CSU Pomona Modified 1/03/17 from 133L and 132L versions Dr. Julie J. Nazareth Phy 123L Mostly Review Questions 22 & 23: Propagating Uncertainty through a calculation Follow the outlined steps to perform the following calculations including uncertainty. Write out your final answer (value with its associated uncertainty) following the Rules for reporting experimental values (see Appendix C of the Phy 121L/131L lab manual). Reduce rounding error by keeping at least two extra non-significant digits in intermediate calculations. Show all work.

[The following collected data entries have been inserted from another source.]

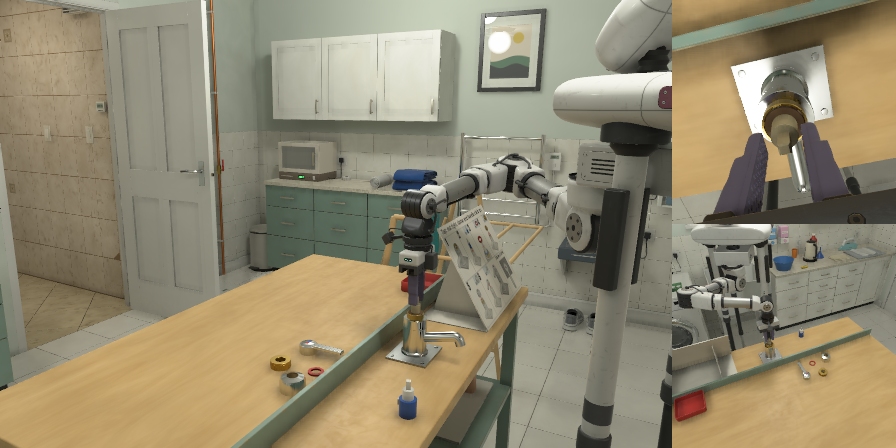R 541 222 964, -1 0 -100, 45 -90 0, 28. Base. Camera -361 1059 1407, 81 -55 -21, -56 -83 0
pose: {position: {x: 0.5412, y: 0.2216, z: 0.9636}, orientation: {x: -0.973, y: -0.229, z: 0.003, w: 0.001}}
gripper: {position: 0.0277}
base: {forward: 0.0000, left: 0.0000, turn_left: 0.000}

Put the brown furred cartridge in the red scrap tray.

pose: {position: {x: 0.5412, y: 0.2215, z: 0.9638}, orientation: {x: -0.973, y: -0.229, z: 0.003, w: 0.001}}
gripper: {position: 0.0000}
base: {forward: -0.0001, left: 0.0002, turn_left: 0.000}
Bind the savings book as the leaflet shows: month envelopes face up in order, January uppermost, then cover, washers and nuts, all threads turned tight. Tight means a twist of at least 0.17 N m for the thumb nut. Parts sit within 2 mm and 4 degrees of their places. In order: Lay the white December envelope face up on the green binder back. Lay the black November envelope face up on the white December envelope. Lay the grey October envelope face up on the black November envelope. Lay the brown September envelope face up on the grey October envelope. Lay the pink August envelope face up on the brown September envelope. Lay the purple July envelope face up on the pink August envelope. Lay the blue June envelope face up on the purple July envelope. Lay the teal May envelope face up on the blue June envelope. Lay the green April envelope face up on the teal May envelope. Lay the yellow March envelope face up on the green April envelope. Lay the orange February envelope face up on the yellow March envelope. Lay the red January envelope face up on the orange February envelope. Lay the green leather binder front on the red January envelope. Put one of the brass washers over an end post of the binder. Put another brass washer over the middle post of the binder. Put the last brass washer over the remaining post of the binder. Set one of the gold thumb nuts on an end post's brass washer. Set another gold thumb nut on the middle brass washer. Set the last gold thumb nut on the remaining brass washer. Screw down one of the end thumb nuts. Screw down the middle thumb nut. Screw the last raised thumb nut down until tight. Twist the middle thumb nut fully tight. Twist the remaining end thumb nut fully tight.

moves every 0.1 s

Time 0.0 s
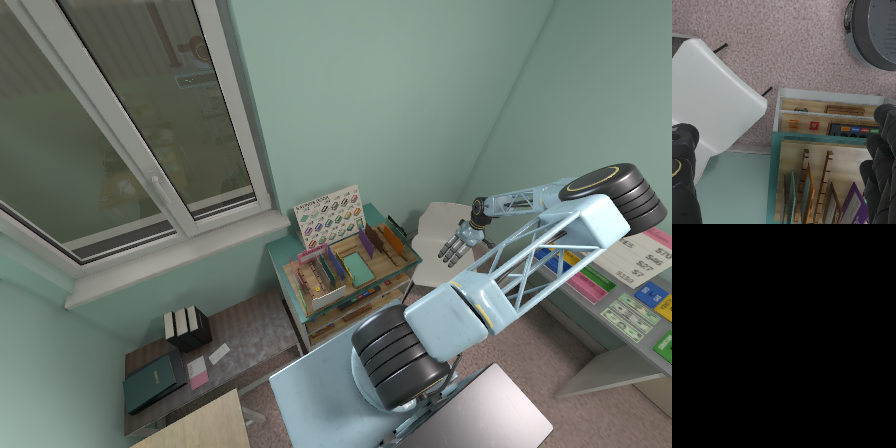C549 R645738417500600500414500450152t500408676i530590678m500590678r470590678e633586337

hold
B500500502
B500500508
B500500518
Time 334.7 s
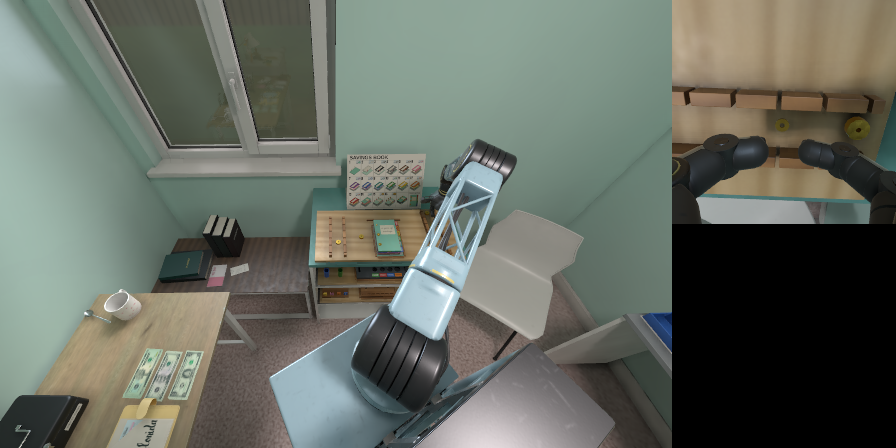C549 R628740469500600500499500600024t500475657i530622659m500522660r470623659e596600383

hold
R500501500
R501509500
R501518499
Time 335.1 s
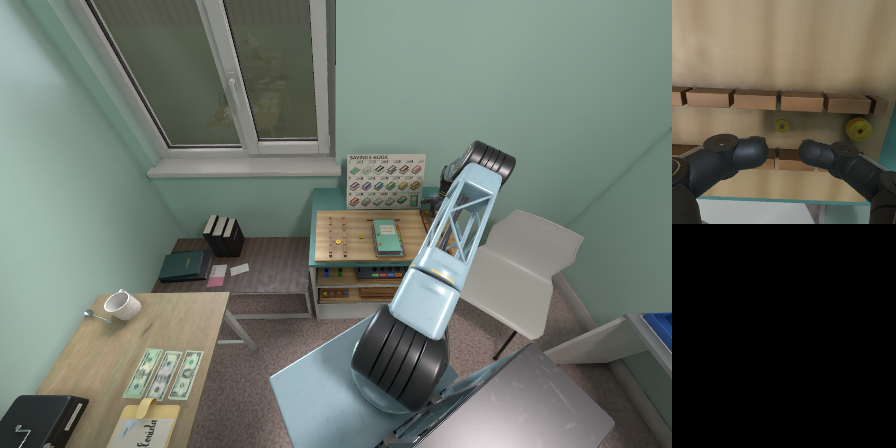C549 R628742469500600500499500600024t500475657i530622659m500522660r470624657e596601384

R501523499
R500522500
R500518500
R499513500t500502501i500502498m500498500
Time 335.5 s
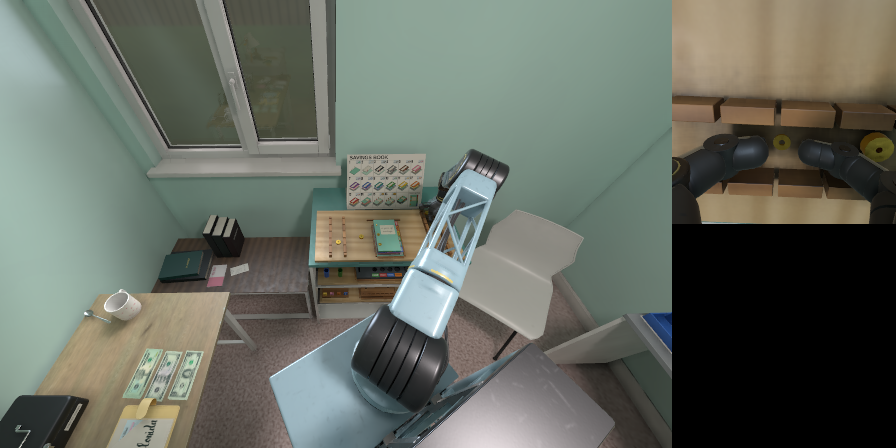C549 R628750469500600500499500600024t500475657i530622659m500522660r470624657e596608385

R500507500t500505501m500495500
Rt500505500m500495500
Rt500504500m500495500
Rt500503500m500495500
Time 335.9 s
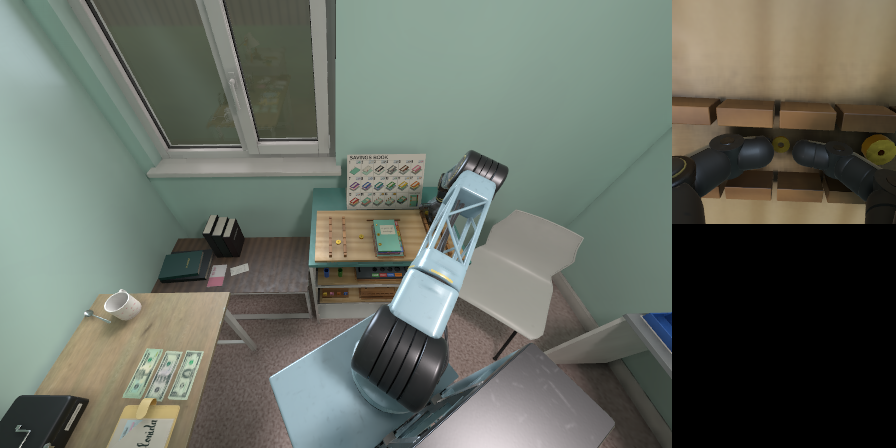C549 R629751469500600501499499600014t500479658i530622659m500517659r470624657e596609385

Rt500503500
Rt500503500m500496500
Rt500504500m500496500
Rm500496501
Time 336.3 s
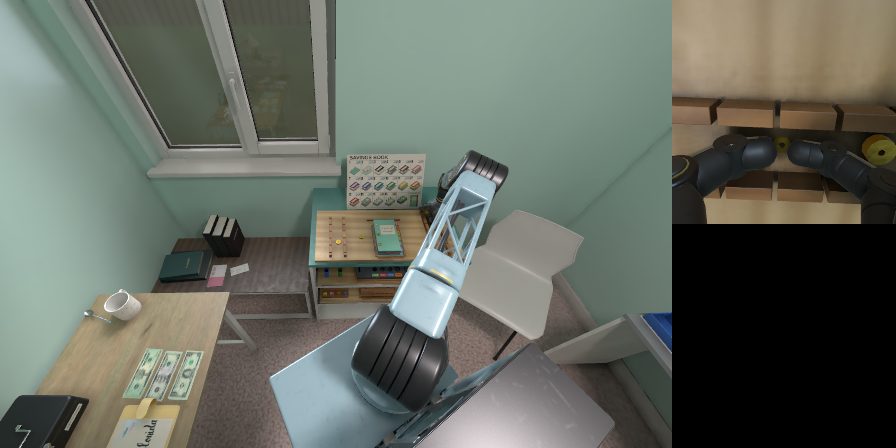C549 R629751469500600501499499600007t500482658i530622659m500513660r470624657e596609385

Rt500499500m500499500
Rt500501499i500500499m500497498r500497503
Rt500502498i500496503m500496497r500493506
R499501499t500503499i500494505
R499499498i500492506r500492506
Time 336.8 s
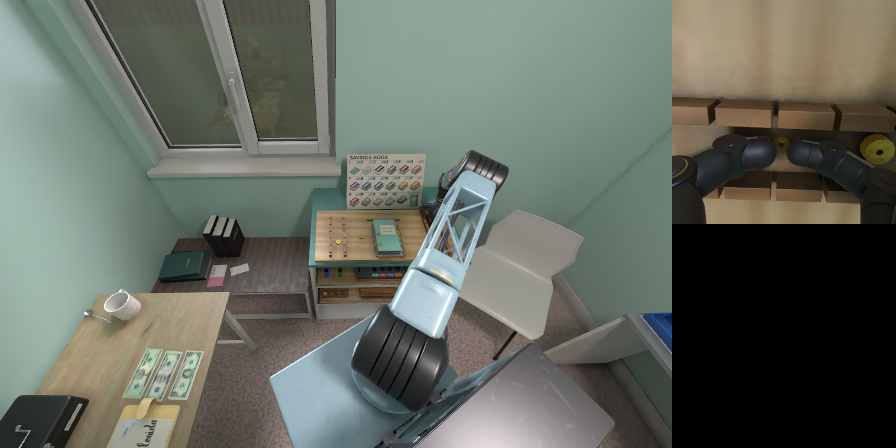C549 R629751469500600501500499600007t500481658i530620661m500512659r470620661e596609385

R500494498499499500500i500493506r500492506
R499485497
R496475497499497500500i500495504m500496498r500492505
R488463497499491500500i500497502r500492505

22. [(34.35 ± 0.05) g – (30.35 ± 0.05) g] (9.80 m/s2) = ??? Step 1: Subtract the values in the square brackets. Use Rule # 1: add absolute uncertainties. = [( ± ) g] (9.80 m/s2)

Step 2: Use Rule #4 to multiply the result in the square brackets by (9.80 m/s2), a “perfectly known number.” Remember, for Rule #4, multiply the absolute uncertainty by the “perfectly known number.” Don’t forget to also multiply the best estimate by the “perfectly known number”! = [( ± ) gm/s2]

Step 3 (Last step): Round the absolute uncertainty to one significant digit (or two SD if it the absolute uncertainty at the conclusion of the previous step begins with a “1” or a “2”) and round the equation result (best estimate) to the same decimal place. = [( ± ) gm/s2]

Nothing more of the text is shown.